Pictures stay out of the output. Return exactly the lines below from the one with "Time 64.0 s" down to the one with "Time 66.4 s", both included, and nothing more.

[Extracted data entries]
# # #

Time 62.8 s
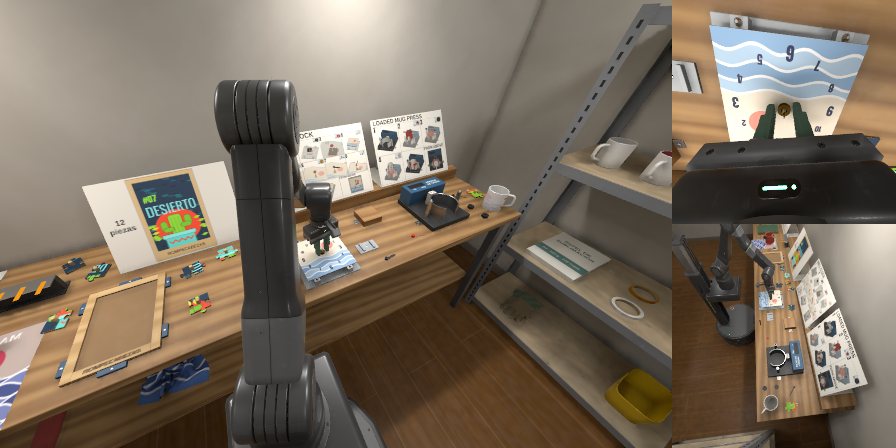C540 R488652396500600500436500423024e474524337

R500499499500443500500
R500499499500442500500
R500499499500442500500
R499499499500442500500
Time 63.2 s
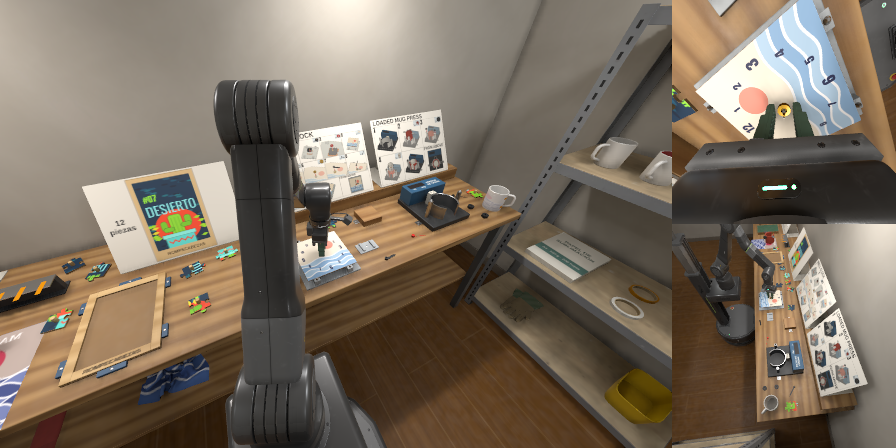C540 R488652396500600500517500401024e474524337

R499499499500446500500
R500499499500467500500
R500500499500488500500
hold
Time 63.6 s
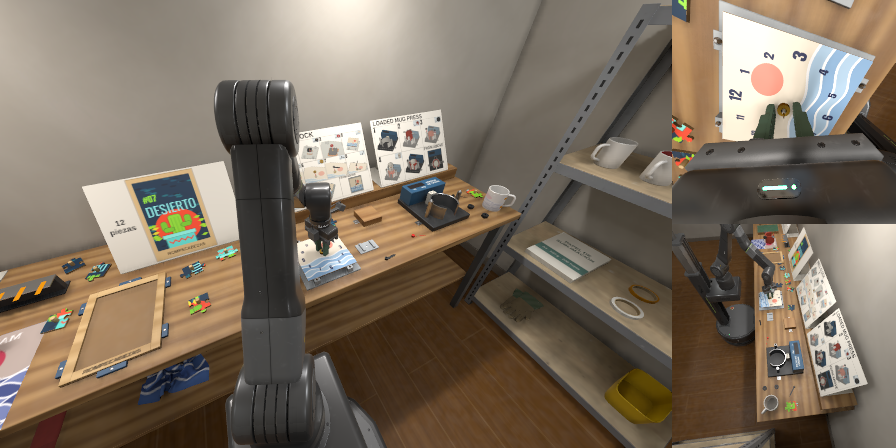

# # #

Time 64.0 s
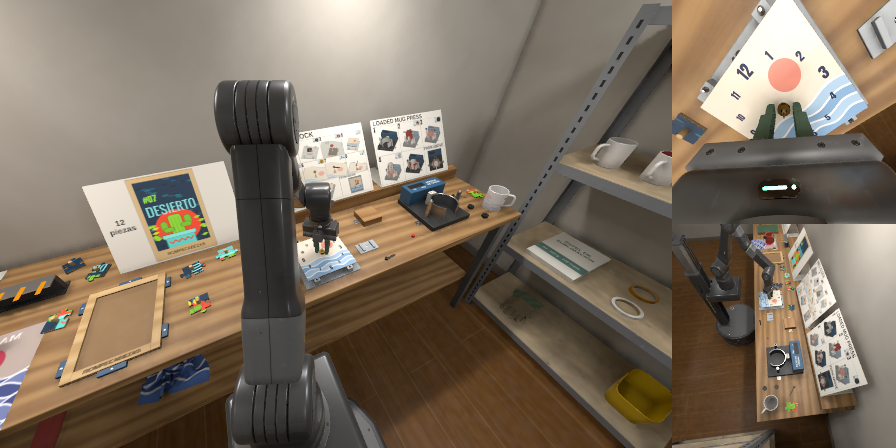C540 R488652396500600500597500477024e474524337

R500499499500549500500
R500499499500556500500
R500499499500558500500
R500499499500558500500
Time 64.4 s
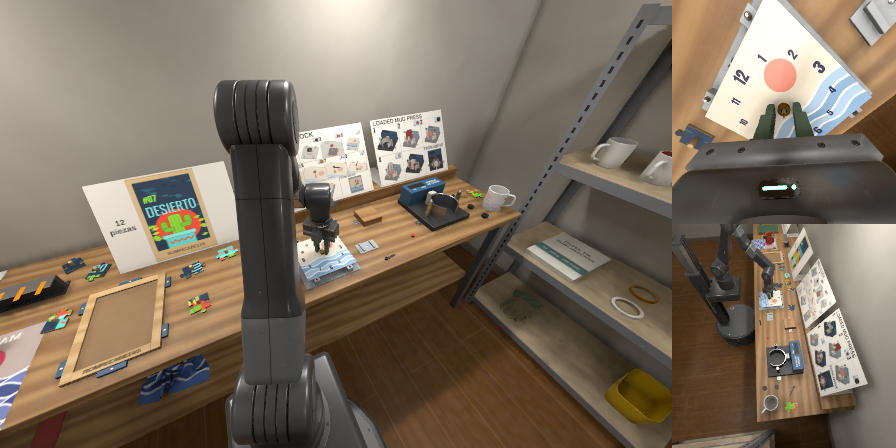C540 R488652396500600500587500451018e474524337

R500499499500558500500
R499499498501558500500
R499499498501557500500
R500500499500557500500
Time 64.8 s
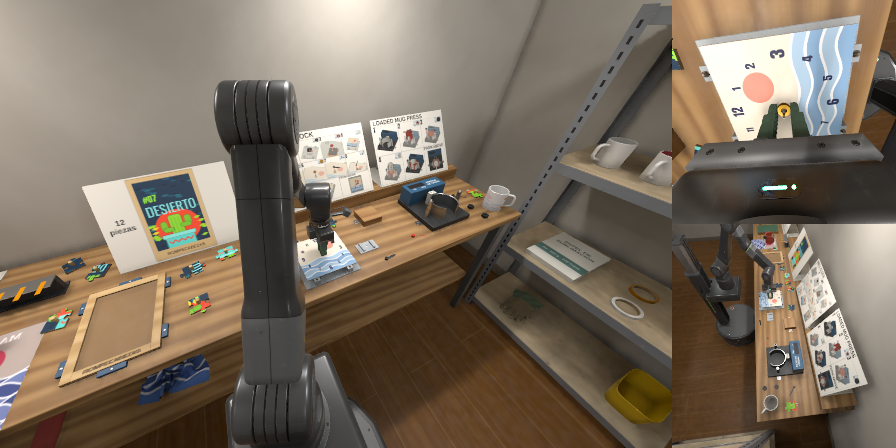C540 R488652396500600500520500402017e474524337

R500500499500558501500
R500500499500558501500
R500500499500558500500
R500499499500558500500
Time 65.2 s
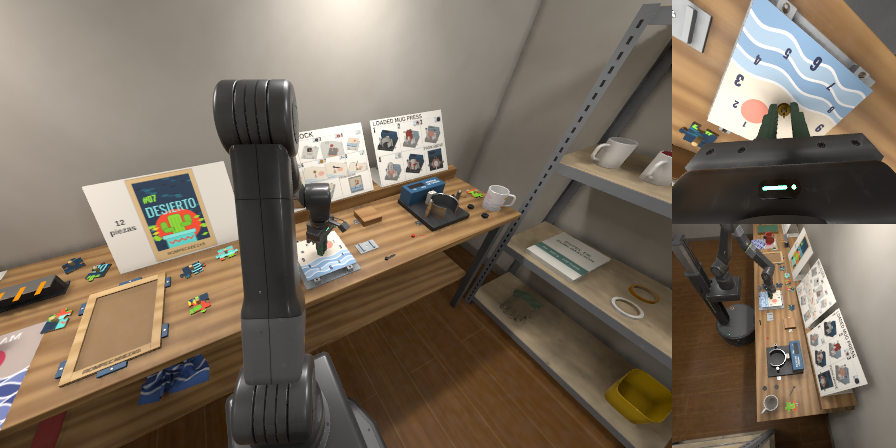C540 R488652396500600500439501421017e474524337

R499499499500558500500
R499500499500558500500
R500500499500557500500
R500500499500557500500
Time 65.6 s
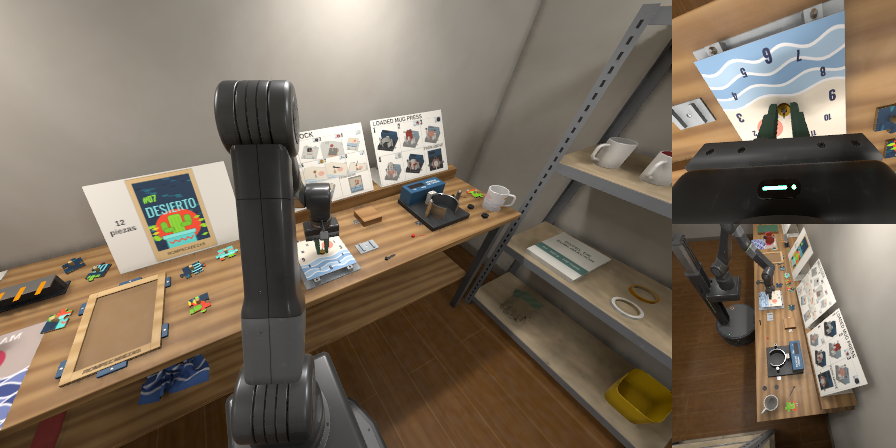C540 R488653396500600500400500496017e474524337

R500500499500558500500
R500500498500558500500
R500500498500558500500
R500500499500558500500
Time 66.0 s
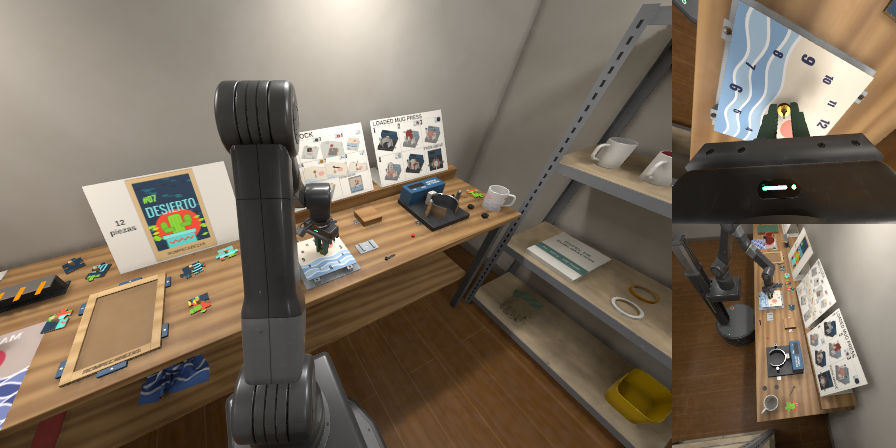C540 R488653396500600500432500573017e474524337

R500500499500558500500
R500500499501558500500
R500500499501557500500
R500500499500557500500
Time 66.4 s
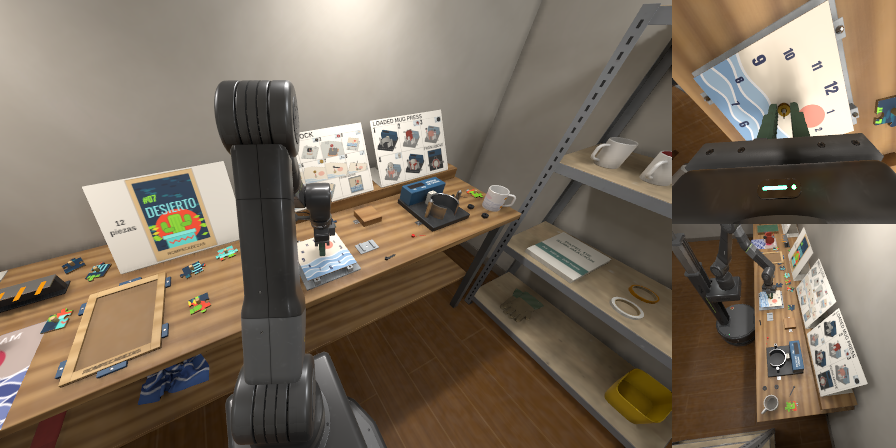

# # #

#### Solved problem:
Time 64.0 s
C540 R488652396500600500597500477024e474524337

R500499499500549500500
R500499499500556500500
R500499499500558500500
R500499499500558500500
Time 64.4 s
C540 R488652396500600500587500451018e474524337

R500499499500558500500
R499499498501558500500
R499499498501557500500
R500500499500557500500
Time 64.8 s
C540 R488652396500600500520500402017e474524337

R500500499500558501500
R500500499500558501500
R500500499500558500500
R500499499500558500500
Time 65.2 s
C540 R488652396500600500439501421017e474524337

R499499499500558500500
R499500499500558500500
R500500499500557500500
R500500499500557500500
Time 65.6 s
C540 R488653396500600500400500496017e474524337

R500500499500558500500
R500500498500558500500
R500500498500558500500
R500500499500558500500
Time 66.0 s
C540 R488653396500600500432500573017e474524337

R500500499500558500500
R500500499501558500500
R500500499501557500500
R500500499500557500500
Time 66.4 s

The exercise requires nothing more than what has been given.